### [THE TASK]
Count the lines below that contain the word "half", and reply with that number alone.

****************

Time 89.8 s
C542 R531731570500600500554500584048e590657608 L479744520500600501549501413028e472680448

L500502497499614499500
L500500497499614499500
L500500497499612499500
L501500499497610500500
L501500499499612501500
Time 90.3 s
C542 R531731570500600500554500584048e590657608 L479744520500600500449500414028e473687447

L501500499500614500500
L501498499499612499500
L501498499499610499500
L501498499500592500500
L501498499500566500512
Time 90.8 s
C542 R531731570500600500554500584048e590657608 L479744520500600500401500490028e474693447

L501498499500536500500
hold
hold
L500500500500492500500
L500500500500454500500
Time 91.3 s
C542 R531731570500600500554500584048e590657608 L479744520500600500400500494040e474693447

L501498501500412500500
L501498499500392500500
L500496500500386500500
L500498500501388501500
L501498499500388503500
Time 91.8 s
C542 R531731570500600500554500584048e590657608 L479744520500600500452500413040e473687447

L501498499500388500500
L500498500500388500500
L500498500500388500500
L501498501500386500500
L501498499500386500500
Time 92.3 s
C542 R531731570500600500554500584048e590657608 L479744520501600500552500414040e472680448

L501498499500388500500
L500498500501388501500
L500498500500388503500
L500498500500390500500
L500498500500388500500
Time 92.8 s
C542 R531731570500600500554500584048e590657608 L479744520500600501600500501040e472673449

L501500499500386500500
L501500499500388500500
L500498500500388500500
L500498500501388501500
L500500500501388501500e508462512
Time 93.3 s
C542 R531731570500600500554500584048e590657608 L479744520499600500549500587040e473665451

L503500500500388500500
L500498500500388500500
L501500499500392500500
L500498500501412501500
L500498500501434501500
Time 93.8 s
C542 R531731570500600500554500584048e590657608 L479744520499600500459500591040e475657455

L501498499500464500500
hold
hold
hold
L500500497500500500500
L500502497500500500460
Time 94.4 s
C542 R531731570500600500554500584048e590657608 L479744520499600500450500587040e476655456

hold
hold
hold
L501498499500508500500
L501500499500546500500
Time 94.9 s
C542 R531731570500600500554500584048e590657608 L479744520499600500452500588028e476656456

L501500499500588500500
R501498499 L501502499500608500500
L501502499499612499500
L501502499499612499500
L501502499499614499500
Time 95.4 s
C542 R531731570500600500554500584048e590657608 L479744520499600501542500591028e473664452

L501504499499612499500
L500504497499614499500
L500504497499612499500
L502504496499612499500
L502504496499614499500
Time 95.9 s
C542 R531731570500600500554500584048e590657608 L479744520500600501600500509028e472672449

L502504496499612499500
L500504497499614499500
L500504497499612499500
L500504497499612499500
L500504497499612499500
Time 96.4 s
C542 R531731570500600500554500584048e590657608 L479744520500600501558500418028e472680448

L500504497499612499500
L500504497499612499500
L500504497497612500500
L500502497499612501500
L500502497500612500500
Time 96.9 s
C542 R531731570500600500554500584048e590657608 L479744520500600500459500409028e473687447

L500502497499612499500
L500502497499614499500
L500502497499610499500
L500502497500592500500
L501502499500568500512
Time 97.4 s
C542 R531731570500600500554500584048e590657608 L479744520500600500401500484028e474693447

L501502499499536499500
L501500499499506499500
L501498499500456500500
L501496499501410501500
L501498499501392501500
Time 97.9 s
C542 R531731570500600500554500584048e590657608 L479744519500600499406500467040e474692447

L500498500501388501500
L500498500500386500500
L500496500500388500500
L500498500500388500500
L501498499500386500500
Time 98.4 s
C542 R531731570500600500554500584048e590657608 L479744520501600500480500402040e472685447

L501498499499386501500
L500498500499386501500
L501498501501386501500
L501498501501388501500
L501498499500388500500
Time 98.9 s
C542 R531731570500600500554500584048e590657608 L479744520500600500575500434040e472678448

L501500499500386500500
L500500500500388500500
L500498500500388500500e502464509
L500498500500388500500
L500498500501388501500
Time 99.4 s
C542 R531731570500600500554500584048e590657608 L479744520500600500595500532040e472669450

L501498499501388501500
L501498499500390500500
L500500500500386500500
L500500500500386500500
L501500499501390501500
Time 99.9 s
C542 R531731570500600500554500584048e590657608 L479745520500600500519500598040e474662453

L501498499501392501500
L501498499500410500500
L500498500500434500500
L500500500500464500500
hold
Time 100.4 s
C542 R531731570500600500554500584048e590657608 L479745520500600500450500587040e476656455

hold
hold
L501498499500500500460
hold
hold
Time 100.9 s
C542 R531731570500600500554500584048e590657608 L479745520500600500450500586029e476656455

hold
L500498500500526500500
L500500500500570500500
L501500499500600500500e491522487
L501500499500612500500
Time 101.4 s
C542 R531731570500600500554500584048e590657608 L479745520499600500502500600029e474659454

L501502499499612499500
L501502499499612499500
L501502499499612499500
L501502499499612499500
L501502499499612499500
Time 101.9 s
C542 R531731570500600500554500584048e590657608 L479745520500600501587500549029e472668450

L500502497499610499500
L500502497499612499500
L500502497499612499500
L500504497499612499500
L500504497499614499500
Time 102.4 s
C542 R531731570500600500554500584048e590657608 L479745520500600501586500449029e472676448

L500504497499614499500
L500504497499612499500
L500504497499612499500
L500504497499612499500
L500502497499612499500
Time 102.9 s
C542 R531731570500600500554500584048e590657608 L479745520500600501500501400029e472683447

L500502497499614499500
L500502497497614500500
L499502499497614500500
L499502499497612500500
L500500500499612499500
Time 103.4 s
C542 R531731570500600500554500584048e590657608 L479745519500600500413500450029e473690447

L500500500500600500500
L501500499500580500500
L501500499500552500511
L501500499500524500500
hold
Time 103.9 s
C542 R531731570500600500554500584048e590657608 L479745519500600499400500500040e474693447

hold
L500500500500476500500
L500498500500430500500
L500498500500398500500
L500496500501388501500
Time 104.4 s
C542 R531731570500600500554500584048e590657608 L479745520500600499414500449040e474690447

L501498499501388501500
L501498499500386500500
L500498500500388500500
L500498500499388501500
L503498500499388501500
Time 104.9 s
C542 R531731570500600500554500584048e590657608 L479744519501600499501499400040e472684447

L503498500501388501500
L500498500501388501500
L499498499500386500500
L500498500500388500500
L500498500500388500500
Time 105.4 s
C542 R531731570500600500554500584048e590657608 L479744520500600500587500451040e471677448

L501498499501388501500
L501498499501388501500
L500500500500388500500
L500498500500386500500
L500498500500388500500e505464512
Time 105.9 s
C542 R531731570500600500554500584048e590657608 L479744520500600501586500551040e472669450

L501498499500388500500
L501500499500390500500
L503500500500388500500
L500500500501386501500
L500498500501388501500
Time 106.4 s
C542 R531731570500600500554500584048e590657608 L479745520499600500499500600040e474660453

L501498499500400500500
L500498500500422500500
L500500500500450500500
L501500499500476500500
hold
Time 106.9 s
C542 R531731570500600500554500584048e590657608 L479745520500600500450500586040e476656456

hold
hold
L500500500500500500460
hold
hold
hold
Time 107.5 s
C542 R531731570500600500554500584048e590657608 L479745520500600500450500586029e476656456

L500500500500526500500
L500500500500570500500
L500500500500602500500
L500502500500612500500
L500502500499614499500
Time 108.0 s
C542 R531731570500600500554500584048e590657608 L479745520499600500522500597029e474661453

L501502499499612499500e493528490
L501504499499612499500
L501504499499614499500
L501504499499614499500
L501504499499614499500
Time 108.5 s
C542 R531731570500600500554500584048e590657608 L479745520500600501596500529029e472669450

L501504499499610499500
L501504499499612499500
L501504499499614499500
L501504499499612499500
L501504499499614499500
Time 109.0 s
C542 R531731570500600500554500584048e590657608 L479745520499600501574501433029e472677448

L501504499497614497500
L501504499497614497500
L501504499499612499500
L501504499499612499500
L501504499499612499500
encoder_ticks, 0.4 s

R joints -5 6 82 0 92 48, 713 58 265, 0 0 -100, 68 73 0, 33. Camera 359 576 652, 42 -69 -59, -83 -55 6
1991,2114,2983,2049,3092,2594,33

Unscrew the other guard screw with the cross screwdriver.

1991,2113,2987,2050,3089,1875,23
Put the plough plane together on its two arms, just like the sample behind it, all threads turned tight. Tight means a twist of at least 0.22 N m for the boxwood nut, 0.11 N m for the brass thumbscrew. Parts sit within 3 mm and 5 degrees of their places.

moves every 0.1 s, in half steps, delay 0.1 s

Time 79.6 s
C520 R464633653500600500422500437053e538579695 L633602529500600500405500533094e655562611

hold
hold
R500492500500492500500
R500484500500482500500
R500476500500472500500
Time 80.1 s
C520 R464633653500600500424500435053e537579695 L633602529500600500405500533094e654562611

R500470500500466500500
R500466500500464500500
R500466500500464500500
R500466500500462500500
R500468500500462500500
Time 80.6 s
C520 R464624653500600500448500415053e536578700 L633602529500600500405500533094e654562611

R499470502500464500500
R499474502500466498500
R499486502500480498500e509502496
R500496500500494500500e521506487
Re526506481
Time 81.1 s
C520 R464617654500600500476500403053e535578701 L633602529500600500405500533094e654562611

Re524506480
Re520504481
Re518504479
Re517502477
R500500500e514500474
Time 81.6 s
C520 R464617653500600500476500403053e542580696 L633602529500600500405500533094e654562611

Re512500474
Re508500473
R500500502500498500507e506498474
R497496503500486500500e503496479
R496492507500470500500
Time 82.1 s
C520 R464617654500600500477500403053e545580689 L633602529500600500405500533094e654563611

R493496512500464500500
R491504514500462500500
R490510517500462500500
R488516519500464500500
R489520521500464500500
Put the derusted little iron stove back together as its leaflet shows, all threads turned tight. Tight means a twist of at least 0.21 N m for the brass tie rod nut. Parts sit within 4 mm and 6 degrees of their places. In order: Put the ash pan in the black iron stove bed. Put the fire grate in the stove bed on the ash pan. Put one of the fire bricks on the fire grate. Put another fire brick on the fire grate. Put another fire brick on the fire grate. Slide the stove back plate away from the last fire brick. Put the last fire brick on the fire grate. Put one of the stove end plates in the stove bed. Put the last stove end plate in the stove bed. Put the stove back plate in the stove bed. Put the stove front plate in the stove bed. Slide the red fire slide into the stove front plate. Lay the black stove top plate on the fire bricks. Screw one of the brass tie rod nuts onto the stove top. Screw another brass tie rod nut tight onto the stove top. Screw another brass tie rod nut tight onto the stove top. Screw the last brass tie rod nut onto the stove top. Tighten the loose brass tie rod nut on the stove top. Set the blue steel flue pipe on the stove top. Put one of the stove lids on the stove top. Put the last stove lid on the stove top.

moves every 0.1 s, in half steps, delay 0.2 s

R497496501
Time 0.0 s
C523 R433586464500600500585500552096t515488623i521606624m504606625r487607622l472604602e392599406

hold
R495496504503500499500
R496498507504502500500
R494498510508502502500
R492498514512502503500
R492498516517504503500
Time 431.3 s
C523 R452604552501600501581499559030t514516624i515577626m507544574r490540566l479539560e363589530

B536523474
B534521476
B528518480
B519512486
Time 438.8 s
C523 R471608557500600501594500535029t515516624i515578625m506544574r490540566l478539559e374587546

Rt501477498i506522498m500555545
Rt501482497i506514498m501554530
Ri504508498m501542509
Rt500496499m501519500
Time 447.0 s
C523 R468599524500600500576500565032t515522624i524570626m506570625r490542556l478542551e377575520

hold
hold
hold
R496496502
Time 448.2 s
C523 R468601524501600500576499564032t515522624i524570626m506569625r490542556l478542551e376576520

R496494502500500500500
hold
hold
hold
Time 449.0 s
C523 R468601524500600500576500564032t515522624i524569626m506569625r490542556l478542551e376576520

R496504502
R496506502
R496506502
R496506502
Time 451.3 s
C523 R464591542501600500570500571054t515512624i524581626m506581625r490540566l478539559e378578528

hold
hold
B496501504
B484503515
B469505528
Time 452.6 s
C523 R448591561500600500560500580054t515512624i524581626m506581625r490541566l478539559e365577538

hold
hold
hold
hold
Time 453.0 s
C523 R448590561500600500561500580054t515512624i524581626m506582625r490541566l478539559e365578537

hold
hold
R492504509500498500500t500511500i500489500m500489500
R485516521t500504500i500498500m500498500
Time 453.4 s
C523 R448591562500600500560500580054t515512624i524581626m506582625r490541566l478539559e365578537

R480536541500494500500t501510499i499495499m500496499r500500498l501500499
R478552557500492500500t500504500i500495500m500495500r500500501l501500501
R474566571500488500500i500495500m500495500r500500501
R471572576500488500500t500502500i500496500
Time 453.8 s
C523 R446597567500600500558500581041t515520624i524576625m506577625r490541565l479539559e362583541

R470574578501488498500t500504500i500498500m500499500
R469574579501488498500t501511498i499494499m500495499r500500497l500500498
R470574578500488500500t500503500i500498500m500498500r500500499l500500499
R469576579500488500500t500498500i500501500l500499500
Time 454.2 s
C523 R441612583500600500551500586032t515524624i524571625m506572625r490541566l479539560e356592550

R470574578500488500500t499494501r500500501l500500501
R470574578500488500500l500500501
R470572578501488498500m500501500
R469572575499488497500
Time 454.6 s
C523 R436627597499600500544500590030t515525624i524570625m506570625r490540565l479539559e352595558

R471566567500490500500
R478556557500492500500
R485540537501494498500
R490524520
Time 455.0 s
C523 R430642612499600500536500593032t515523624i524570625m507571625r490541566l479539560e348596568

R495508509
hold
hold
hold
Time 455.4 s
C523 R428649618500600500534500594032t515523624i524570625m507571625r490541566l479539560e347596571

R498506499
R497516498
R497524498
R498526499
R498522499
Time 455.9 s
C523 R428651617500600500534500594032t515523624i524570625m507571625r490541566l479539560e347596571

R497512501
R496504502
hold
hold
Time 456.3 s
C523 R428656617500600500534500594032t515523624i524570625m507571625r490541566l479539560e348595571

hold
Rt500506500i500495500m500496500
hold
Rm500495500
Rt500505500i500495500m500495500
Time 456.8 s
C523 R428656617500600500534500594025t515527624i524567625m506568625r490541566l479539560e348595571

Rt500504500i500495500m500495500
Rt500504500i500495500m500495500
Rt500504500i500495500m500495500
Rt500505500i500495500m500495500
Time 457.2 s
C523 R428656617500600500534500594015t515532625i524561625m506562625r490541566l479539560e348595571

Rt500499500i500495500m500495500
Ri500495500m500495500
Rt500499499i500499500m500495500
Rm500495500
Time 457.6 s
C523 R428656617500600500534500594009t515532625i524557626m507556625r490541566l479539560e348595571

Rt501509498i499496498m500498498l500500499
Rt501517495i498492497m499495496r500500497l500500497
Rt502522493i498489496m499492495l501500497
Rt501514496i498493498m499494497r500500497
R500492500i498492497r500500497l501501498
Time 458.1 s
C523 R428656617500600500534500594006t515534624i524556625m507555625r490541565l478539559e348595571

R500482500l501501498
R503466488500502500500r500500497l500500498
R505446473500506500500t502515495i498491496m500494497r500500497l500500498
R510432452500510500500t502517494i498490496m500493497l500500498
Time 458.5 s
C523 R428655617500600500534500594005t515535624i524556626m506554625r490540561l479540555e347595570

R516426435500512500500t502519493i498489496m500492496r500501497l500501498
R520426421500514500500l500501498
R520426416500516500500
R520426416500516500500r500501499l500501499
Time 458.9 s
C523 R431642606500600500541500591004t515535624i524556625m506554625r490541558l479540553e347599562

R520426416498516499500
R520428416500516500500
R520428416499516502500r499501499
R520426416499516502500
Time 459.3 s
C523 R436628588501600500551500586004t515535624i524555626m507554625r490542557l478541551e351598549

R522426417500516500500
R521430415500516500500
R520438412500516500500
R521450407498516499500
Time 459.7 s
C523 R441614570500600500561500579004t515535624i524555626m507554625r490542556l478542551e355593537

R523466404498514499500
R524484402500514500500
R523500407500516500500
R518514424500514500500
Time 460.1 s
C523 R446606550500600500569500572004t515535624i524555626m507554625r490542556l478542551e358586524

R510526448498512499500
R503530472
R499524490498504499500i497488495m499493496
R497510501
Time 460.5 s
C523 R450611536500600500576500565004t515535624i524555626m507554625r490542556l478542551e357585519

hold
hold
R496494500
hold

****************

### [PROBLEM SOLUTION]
2